We conclude from this that, while different parts of the tyre have different chemical compositions, reflecting their different roles, many of the compounds are common. We are now able to identify both these common compounds and the differentiating compounds, which makes possible wider, targeted environmental monitoring to understand the sources and ultimate fate of tyre emissions. It also opens up paths to reducing the environmental impact, such as the California Environmental Protection Agency’s proposed targeting of 6PPD, which will force tyre manufacturers to consider alternatives. It is the assessment of the properties of the alternatives which will be important, to ensure we don’t switch one problem for another.

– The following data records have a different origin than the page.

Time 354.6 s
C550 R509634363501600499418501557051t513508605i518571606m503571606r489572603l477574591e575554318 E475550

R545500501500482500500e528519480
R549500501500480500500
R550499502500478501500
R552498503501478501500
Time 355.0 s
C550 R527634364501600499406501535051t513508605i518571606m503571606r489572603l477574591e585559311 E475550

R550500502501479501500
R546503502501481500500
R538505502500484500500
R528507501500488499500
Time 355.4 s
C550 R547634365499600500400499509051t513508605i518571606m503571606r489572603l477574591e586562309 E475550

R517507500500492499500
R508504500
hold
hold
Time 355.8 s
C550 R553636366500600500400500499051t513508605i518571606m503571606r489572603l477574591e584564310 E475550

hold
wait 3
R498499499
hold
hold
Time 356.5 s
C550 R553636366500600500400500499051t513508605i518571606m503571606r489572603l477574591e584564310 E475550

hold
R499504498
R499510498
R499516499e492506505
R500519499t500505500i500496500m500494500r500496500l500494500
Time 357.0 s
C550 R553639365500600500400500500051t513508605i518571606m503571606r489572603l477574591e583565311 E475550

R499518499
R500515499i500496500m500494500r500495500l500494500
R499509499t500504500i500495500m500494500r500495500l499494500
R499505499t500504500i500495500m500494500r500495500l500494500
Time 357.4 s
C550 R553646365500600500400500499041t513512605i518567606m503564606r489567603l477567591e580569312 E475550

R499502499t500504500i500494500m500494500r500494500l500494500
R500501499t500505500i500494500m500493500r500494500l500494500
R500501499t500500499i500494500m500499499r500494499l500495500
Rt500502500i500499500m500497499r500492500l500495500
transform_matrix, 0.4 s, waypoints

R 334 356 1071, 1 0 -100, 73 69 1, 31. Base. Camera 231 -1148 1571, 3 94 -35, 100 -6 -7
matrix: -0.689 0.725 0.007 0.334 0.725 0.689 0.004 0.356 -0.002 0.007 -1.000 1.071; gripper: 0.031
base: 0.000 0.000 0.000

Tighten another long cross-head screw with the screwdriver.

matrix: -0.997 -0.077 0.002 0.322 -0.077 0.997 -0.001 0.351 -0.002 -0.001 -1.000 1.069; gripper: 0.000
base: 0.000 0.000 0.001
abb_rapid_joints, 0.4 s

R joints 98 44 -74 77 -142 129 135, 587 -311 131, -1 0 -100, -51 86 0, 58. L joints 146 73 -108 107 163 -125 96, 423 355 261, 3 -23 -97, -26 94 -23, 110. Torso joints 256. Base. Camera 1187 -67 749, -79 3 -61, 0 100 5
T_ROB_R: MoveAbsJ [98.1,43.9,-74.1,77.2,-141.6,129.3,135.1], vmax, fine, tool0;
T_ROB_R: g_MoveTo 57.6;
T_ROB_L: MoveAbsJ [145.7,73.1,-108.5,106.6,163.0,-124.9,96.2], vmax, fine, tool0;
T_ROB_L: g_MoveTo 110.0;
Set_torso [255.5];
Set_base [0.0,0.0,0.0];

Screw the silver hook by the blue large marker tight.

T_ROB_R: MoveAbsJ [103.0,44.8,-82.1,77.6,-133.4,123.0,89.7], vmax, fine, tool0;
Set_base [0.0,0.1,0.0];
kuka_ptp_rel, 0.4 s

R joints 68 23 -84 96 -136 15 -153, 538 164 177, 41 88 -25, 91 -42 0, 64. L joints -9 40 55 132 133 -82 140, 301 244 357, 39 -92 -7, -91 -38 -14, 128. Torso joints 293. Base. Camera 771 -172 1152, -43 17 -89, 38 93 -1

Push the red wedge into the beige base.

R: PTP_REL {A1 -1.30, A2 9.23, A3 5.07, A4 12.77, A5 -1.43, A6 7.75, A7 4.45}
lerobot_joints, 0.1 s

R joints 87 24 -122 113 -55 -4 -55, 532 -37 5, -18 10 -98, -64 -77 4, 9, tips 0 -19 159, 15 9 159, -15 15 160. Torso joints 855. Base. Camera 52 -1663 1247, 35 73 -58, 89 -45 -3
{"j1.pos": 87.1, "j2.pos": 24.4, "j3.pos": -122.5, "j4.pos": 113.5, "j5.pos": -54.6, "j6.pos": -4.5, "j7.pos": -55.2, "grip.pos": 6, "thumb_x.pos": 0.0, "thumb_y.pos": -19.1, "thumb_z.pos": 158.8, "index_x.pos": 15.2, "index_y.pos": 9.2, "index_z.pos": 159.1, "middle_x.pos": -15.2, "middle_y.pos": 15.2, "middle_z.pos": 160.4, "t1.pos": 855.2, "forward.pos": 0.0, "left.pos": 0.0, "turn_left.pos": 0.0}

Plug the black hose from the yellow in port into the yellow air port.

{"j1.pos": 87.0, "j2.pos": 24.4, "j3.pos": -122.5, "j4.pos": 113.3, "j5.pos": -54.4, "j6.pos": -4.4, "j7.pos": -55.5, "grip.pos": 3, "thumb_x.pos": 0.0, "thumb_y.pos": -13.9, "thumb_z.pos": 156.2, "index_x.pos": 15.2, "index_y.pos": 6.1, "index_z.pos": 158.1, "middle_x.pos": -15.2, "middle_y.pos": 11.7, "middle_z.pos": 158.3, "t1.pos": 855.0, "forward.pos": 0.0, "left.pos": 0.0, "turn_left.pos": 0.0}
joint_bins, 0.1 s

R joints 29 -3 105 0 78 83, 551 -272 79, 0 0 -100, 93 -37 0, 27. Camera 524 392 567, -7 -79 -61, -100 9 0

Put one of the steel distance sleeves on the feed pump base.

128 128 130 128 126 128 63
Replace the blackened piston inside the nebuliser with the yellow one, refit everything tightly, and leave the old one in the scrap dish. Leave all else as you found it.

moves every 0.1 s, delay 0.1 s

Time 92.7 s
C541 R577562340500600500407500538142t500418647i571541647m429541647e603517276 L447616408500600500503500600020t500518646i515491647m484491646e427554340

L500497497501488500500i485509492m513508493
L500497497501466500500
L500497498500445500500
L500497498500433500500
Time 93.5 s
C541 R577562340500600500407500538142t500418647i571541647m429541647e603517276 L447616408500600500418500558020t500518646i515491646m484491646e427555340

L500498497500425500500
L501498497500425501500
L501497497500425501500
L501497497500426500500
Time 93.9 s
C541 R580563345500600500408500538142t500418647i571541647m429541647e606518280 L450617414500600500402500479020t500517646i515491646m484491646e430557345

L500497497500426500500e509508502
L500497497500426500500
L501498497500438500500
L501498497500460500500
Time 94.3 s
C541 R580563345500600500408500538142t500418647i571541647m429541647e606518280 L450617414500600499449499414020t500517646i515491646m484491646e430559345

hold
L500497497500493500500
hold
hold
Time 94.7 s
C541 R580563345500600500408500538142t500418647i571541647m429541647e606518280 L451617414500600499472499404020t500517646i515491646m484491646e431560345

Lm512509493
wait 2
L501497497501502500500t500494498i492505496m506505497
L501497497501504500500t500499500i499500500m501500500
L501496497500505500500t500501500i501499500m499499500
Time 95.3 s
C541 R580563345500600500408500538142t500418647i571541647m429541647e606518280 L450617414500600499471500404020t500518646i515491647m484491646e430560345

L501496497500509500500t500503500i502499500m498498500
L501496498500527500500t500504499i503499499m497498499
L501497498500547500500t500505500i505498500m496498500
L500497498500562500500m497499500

So, as you drizzle your salad with some tasty, oily dressing, you now know that the lettuce itself may be carrying various compounds that originated from the crude oil used to make the tyres, that wore as you drove to work, and that settled on the neighbouring farmer’s field. These chemicals are all around us, and inside us.
At least, however, we now know what to look for and can measure them out in the real world. Their camouflage is blown.